[ANNOUNCE] v6.3.1-rt13

Message ID	20230509164640.-aaZNrjH@linutronix.de
State	New
Headers	show Return-Path: <linux-rt-users-owner@vger.kernel.org> Date: Tue, 9 May 2023 18:46:40 +0200 From: Sebastian Andrzej Siewior <bigeasy@linutronix.de> To: Thomas Gleixner <tglx@linutronix.de> Cc: LKML <linux-kernel@vger.kernel.org>, linux-rt-users@vger.kernel.org, Steven Rostedt <rostedt@goodmis.org> Subject: [ANNOUNCE] v6.3.1-rt13 Message-ID: <20230509164640.-aaZNrjH@linutronix.de> MIME-Version: 1.0 Content-Type: text/plain; charset=utf-8 Content-Disposition: inline Precedence: bulk
Series	[ANNOUNCE] v6.3.1-rt13 \| expand [ANNOUNCE] v6.3.1-rt13

Message ID

20230509164640.-aaZNrjH@linutronix.de

State

New

Headers

Date: Tue, 9 May 2023 18:46:40 +0200
From: Sebastian Andrzej Siewior <bigeasy@linutronix.de>
To: Thomas Gleixner <tglx@linutronix.de>
Cc: LKML <linux-kernel@vger.kernel.org>,
        linux-rt-users@vger.kernel.org,
        Steven Rostedt <rostedt@goodmis.org>
Subject: [ANNOUNCE] v6.3.1-rt13
Message-ID: <20230509164640.-aaZNrjH@linutronix.de>
MIME-Version: 1.0
Content-Type: text/plain; charset=utf-8
Content-Disposition: inline
Precedence: bulk

Series

[ANNOUNCE] v6.3.1-rt13 | expand

Commit Message

Sebastian Andrzej Siewior May 9, 2023, 4:46 p.m.
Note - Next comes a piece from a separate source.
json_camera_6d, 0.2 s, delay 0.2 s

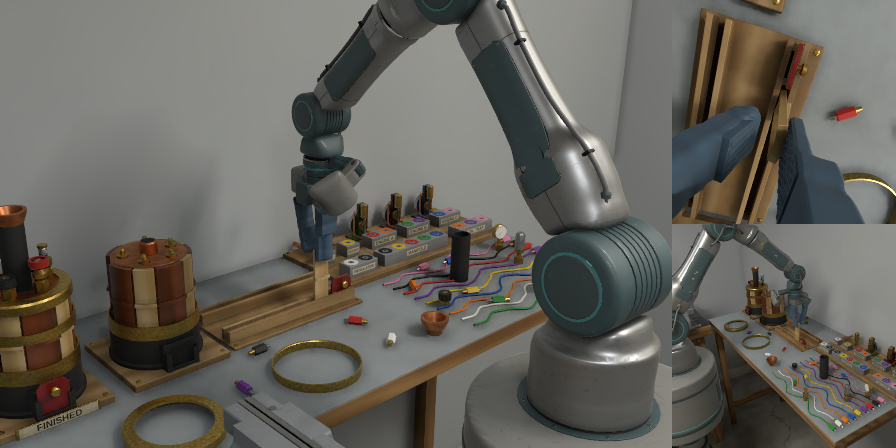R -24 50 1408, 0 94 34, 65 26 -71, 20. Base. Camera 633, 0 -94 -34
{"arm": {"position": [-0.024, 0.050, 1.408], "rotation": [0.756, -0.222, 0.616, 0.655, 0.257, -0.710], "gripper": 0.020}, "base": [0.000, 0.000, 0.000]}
UTC

Dear RT folks!

I'm pleased to announce the v6.3.1-rt13 patch set. 

Changes since v6.3.1-rt12:

  - Two posix-timers picked-up from the list. They are scheduled for
    upstream inclusion. One of prevents a livelock on PREEMPT_RT in
    itimer_delete(). Patches by Thomas Gleixner.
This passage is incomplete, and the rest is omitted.